Nick Shore, on playing in Magnitogorsk:
The town as a whole, it’s an industrial town, they’ve got a big steel factory and that’s where most people work. Obviously, that was a little bit of a change for me, dealing with the culture and the language and everything.
Shore, on his year in the KHL:
As a whole it was a good experience. I don’t have a lot of bad things to say about my time, they took good care of me. It was a tough kind of setup, I went over late, everything was a bit rushed and discombobulated at the beginning, but at the same time, I’m happy for it, I’m happy to be back. It was a good experience overall.
Shore, on whether he was able to watch Denver Broncos games in Russia:
The time change, you know what I mean? I think it was 12 hours back to home, so sometimes you’d catch them on the other way around.

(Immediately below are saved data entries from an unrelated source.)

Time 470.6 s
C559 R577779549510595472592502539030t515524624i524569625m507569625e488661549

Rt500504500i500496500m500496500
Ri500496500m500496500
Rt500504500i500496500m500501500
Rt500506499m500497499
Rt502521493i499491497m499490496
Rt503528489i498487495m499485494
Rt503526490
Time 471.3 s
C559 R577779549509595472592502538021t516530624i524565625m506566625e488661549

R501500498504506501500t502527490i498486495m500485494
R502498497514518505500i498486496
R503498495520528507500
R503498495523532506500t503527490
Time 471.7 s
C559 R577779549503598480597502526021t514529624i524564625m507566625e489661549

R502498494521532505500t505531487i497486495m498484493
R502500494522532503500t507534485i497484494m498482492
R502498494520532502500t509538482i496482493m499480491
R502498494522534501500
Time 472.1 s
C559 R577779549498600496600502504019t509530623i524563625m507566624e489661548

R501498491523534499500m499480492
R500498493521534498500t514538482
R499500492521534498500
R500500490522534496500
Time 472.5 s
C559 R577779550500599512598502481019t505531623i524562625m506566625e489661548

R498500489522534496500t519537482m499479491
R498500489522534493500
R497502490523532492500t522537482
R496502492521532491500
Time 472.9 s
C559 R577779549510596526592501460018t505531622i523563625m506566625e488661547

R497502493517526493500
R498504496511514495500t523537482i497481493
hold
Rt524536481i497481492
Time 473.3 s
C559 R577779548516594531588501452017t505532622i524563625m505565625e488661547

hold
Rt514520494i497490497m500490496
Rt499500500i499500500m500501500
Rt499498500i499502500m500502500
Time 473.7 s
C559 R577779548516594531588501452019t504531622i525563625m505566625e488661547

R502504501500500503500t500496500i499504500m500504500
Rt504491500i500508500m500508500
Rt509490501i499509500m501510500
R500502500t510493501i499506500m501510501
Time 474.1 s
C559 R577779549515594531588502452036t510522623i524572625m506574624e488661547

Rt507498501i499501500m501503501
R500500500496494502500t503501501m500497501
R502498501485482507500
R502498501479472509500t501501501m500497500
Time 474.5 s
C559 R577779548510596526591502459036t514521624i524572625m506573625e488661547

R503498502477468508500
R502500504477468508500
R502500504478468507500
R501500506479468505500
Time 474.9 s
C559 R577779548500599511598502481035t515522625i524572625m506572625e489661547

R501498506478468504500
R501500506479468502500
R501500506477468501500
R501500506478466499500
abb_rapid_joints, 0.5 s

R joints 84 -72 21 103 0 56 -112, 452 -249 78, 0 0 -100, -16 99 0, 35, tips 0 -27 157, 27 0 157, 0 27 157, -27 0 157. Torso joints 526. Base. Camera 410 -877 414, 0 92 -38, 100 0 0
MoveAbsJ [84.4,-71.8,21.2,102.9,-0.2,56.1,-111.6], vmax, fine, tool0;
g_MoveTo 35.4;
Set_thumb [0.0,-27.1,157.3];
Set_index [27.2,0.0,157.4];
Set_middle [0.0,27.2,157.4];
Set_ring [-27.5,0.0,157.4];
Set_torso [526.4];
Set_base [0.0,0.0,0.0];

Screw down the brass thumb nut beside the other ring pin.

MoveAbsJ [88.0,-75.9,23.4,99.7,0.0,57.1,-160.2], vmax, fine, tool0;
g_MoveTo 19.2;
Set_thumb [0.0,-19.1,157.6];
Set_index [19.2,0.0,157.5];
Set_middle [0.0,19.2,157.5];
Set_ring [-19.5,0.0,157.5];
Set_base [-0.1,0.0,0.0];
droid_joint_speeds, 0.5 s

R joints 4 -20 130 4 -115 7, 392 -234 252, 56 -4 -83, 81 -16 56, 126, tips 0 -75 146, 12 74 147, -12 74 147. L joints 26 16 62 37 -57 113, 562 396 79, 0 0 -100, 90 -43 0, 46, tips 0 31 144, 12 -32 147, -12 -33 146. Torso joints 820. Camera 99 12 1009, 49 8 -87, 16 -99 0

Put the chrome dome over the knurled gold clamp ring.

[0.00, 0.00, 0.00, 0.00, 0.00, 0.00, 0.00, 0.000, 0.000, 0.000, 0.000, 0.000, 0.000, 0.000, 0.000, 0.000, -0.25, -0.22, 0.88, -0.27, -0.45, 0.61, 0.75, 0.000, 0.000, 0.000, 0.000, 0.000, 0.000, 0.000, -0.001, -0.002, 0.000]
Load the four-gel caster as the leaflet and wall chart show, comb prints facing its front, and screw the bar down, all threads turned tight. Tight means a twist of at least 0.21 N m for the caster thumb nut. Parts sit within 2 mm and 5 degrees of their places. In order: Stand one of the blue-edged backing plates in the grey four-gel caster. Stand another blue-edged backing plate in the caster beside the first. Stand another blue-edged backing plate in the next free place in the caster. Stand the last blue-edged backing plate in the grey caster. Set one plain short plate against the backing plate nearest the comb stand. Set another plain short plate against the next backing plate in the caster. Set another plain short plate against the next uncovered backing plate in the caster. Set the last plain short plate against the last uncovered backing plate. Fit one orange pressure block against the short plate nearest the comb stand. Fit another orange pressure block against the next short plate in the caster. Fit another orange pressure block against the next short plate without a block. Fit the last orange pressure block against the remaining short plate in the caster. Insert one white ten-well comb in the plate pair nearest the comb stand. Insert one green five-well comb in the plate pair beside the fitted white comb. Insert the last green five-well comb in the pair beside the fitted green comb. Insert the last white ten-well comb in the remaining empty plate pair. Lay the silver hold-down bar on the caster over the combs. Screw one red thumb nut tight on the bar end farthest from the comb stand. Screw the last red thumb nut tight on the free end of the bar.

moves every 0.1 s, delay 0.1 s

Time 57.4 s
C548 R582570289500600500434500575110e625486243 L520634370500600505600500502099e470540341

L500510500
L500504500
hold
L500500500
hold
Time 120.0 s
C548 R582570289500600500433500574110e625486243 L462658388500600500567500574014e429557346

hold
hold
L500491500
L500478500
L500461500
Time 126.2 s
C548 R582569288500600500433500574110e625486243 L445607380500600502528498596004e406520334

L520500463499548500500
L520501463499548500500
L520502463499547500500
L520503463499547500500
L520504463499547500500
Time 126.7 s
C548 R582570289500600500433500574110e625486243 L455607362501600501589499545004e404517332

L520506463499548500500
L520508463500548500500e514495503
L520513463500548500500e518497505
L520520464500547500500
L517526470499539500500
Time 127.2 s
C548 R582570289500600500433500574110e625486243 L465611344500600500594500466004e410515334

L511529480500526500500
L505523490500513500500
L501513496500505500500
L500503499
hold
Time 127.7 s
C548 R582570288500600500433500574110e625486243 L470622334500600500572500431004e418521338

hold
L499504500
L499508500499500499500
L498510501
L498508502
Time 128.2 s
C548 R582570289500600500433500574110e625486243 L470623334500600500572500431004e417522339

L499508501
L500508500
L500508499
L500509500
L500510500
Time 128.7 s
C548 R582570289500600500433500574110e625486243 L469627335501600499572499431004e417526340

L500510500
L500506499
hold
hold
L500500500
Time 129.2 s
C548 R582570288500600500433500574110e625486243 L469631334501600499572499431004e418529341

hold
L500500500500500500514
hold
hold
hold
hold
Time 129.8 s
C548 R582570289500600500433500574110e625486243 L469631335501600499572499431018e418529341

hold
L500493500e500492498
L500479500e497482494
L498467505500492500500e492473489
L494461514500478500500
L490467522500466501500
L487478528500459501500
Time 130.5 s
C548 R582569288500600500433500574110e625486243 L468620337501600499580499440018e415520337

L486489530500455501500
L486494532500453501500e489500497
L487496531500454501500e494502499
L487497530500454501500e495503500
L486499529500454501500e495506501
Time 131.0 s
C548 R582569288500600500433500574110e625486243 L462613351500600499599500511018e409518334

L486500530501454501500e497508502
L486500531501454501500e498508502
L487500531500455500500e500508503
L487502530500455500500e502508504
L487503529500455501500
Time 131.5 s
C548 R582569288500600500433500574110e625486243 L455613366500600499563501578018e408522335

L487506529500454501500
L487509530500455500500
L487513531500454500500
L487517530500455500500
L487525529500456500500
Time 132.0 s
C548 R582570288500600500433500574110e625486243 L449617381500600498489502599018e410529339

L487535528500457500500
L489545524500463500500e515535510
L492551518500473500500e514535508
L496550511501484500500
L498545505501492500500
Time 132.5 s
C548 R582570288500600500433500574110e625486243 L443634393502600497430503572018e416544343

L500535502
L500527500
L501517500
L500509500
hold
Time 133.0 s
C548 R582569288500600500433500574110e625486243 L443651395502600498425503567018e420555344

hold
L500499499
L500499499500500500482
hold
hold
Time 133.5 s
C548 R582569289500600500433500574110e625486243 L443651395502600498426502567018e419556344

Shore, on living with the Muzzins:
It was really awesome for me having Muzz here, talking to him throughout the summer, kind of what to expect and everything. I lived at his house for a couple weeks before I got a place out here. From that standpoint, it’s always good to have a close relationship with someone on the team, but at the same time, this is a good group, and everyone makes it pretty easy.